Scientific classification
- Kingdom: Plantae
- Clade: Embryophytes
- Clade: Tracheophytes
- Clade: Spermatophytes
- Clade: Angiosperms
- Clade: Eudicots
- Clade: Asterids
- Order: Gentianales
- Family: Rubiaceae
- Subfamily: Cinchonoideae
- Tribe: Rondeletieae
- Genus: Mazaea Krug & Urb.
- Type species: Mazaea phialanthoides (Griseb.) Krug & Urb.
- Synonyms: Ariadne Urb.; Neomazaea Urb.;

= Mazaea =

Genus of plants

Mazaea is a genus of flowering plants in the family Rubiaceae. There are two species, both of which are endemic to Cuba. Mazaea are shrubs or trees with leather leaves and capsule fruits.

The genus was established in 1897, and was known as Neomazaea until at least 1992. The genus was named in honour of Manuel Gómez de la Maza y Jiménez.

==Taxonomy==
Mazaea was established by Karl Wilhelm Leopold Krug and Ignatz Urban in 1897. It was renamed to Neomazaea in 1987, because the name Mazaea was in use for a genus of algae.

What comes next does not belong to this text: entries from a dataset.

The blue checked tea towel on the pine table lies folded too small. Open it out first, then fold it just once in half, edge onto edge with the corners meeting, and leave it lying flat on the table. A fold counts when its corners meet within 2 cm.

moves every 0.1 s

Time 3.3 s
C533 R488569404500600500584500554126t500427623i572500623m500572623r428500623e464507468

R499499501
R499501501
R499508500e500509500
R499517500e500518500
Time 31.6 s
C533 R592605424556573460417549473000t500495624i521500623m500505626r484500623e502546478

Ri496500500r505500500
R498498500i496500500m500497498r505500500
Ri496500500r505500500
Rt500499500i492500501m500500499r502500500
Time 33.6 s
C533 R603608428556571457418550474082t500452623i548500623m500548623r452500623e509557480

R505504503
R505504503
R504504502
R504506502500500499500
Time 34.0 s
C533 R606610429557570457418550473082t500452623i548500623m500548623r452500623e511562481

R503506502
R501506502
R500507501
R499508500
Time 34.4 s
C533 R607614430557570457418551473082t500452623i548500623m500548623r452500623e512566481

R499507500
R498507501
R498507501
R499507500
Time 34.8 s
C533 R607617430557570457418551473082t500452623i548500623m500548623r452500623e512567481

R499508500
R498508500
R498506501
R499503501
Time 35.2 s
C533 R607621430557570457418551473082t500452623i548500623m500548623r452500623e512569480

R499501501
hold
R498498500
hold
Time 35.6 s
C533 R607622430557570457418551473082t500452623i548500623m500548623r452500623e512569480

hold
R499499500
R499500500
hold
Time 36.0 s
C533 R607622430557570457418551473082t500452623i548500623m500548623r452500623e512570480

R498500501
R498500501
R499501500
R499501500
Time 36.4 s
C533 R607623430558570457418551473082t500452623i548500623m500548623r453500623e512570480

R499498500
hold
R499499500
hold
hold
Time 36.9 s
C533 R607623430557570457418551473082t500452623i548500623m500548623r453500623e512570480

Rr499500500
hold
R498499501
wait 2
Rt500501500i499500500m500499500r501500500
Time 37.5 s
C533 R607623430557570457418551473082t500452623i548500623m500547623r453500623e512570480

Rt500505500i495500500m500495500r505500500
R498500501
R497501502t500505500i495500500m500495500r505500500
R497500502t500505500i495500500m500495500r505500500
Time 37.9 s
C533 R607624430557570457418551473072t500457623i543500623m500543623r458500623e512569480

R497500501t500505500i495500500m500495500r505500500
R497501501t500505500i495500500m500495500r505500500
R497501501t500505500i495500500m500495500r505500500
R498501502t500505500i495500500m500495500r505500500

The name of the algae genus was later determined to be invalid, and the plant genus is correctly known as Mazaea, though Neomazaea was in use until at least 1922. In 1922, Ignatz Urban published the genus name Ariadne. In 1999, Piero G. Delprete synonymised Ariadne with Mazaea.

==Species==
- Mazaea phialanthoides (Griseb.) Krug & Urb.
- Mazaea shaferi (Standl.) Delprete

==Description==
Mazaea are multi-stemmed shrubs or small trees with cylindrical branches. The wood is cream-white, and the bark is smooth and greyish-brown.

The leaves are leathery, arranged oppositely, and have short stems. The leaves of M. phialanthoides are wider than those of M. shaferi.

The flowers are solitary in M. phialanthoides, and in racemes or panicles in M. shaferi. The calyx is a tube with four lobes. The corolla is trumpet-shaped. The corolla has four stamens.

The fruits are oblong or elliptical capsules. The capsules are dehiscent.

==Etymology==
The genus is named after Manuel Gómez de la Maza y Jiménez, director of the Havana botanical garden.